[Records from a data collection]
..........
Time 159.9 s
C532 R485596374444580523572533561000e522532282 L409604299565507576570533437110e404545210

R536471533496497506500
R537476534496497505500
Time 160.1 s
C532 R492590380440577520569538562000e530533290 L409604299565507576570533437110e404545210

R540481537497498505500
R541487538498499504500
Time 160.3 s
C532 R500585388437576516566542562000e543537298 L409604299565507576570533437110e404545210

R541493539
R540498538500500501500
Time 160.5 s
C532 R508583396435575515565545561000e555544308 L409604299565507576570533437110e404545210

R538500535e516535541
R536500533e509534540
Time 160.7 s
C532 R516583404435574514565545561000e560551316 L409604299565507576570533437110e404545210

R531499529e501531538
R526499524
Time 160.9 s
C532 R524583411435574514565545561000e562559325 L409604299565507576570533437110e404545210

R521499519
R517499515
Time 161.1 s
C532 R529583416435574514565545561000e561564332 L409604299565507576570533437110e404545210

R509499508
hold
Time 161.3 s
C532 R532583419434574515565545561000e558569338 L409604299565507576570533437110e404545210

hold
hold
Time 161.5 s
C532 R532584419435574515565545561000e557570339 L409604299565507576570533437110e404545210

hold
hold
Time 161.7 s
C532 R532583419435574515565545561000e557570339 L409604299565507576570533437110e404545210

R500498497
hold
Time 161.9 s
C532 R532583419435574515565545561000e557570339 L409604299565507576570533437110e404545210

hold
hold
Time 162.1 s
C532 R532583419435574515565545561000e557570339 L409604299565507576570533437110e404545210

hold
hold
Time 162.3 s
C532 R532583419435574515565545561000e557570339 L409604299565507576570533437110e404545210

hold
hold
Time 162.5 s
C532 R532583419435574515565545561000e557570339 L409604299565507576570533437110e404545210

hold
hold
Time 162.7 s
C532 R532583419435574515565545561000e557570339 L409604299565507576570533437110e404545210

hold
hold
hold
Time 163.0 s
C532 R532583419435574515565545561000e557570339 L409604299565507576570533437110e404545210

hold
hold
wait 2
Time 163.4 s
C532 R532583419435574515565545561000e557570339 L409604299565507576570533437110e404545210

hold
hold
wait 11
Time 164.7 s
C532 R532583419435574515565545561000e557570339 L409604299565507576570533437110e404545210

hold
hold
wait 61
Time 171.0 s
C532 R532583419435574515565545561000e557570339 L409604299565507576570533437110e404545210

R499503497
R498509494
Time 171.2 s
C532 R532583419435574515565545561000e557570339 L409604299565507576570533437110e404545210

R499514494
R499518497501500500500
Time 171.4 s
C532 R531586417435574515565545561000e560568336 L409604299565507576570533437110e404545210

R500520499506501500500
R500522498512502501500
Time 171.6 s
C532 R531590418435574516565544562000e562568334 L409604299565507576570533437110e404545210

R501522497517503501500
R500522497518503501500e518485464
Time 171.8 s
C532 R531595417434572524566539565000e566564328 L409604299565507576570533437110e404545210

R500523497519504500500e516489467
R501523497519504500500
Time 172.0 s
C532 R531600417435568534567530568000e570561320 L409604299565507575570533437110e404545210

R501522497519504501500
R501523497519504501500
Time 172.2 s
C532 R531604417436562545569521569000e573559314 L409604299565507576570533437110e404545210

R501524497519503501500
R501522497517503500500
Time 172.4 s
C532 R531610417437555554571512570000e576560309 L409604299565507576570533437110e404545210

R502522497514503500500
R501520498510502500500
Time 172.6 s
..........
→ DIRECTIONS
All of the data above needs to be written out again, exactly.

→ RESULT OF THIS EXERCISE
Time 159.9 s
C532 R485596374444580523572533561000e522532282 L409604299565507576570533437110e404545210

R536471533496497506500
R537476534496497505500
Time 160.1 s
C532 R492590380440577520569538562000e530533290 L409604299565507576570533437110e404545210

R540481537497498505500
R541487538498499504500
Time 160.3 s
C532 R500585388437576516566542562000e543537298 L409604299565507576570533437110e404545210

R541493539
R540498538500500501500
Time 160.5 s
C532 R508583396435575515565545561000e555544308 L409604299565507576570533437110e404545210

R538500535e516535541
R536500533e509534540
Time 160.7 s
C532 R516583404435574514565545561000e560551316 L409604299565507576570533437110e404545210

R531499529e501531538
R526499524
Time 160.9 s
C532 R524583411435574514565545561000e562559325 L409604299565507576570533437110e404545210

R521499519
R517499515
Time 161.1 s
C532 R529583416435574514565545561000e561564332 L409604299565507576570533437110e404545210

R509499508
hold
Time 161.3 s
C532 R532583419434574515565545561000e558569338 L409604299565507576570533437110e404545210

hold
hold
Time 161.5 s
C532 R532584419435574515565545561000e557570339 L409604299565507576570533437110e404545210

hold
hold
Time 161.7 s
C532 R532583419435574515565545561000e557570339 L409604299565507576570533437110e404545210

R500498497
hold
Time 161.9 s
C532 R532583419435574515565545561000e557570339 L409604299565507576570533437110e404545210

hold
hold
Time 162.1 s
C532 R532583419435574515565545561000e557570339 L409604299565507576570533437110e404545210

hold
hold
Time 162.3 s
C532 R532583419435574515565545561000e557570339 L409604299565507576570533437110e404545210

hold
hold
Time 162.5 s
C532 R532583419435574515565545561000e557570339 L409604299565507576570533437110e404545210

hold
hold
Time 162.7 s
C532 R532583419435574515565545561000e557570339 L409604299565507576570533437110e404545210

hold
hold
hold
Time 163.0 s
C532 R532583419435574515565545561000e557570339 L409604299565507576570533437110e404545210

hold
hold
wait 2
Time 163.4 s
C532 R532583419435574515565545561000e557570339 L409604299565507576570533437110e404545210

hold
hold
wait 11
Time 164.7 s
C532 R532583419435574515565545561000e557570339 L409604299565507576570533437110e404545210

hold
hold
wait 61
Time 171.0 s
C532 R532583419435574515565545561000e557570339 L409604299565507576570533437110e404545210

R499503497
R498509494
Time 171.2 s
C532 R532583419435574515565545561000e557570339 L409604299565507576570533437110e404545210

R499514494
R499518497501500500500
Time 171.4 s
C532 R531586417435574515565545561000e560568336 L409604299565507576570533437110e404545210

R500520499506501500500
R500522498512502501500
Time 171.6 s
C532 R531590418435574516565544562000e562568334 L409604299565507576570533437110e404545210

R501522497517503501500
R500522497518503501500e518485464
Time 171.8 s
C532 R531595417434572524566539565000e566564328 L409604299565507576570533437110e404545210

R500523497519504500500e516489467
R501523497519504500500
Time 172.0 s
C532 R531600417435568534567530568000e570561320 L409604299565507575570533437110e404545210

R501522497519504501500
R501523497519504501500
Time 172.2 s
C532 R531604417436562545569521569000e573559314 L409604299565507576570533437110e404545210

R501524497519503501500
R501522497517503500500
Time 172.4 s
C532 R531610417437555554571512570000e576560309 L409604299565507576570533437110e404545210

R502522497514503500500
R501520498510502500500
Time 172.6 s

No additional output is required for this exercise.